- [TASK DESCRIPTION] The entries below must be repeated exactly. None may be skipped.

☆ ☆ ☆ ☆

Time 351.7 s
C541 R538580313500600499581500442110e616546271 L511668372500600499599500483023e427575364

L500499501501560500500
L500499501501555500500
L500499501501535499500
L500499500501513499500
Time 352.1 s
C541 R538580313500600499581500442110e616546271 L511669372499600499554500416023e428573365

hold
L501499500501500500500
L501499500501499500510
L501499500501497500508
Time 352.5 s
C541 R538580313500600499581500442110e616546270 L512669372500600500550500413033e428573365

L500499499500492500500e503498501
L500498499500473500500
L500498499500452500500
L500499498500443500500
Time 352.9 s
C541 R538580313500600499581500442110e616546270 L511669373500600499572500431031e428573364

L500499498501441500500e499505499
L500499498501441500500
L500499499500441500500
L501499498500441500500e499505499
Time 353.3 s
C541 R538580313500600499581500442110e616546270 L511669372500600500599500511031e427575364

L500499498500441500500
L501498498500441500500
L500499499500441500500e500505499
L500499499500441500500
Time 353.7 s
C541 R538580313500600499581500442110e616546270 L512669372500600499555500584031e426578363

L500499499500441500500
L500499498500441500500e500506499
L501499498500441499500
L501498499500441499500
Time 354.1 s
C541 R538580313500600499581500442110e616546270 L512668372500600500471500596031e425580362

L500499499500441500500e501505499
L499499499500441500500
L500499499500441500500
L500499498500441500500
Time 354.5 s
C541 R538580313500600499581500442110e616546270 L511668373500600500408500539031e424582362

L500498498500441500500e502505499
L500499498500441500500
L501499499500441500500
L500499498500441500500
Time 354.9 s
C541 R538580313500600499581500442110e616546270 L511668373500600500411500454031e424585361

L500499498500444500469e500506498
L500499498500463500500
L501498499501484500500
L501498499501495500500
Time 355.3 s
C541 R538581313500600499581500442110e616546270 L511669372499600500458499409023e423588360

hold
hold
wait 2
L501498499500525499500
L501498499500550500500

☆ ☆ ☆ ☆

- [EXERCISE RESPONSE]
Time 351.7 s
C541 R538580313500600499581500442110e616546271 L511668372500600499599500483023e427575364

L500499501501560500500
L500499501501555500500
L500499501501535499500
L500499500501513499500
Time 352.1 s
C541 R538580313500600499581500442110e616546271 L511669372499600499554500416023e428573365

hold
L501499500501500500500
L501499500501499500510
L501499500501497500508
Time 352.5 s
C541 R538580313500600499581500442110e616546270 L512669372500600500550500413033e428573365

L500499499500492500500e503498501
L500498499500473500500
L500498499500452500500
L500499498500443500500
Time 352.9 s
C541 R538580313500600499581500442110e616546270 L511669373500600499572500431031e428573364

L500499498501441500500e499505499
L500499498501441500500
L500499499500441500500
L501499498500441500500e499505499
Time 353.3 s
C541 R538580313500600499581500442110e616546270 L511669372500600500599500511031e427575364

L500499498500441500500
L501498498500441500500
L500499499500441500500e500505499
L500499499500441500500
Time 353.7 s
C541 R538580313500600499581500442110e616546270 L512669372500600499555500584031e426578363

L500499499500441500500
L500499498500441500500e500506499
L501499498500441499500
L501498499500441499500
Time 354.1 s
C541 R538580313500600499581500442110e616546270 L512668372500600500471500596031e425580362

L500499499500441500500e501505499
L499499499500441500500
L500499499500441500500
L500499498500441500500
Time 354.5 s
C541 R538580313500600499581500442110e616546270 L511668373500600500408500539031e424582362

L500498498500441500500e502505499
L500499498500441500500
L501499499500441500500
L500499498500441500500
Time 354.9 s
C541 R538580313500600499581500442110e616546270 L511668373500600500411500454031e424585361

L500499498500444500469e500506498
L500499498500463500500
L501498499501484500500
L501498499501495500500
Time 355.3 s
C541 R538581313500600499581500442110e616546270 L511669372499600500458499409023e423588360

hold
hold
wait 2
L501498499500525499500
L501498499500550500500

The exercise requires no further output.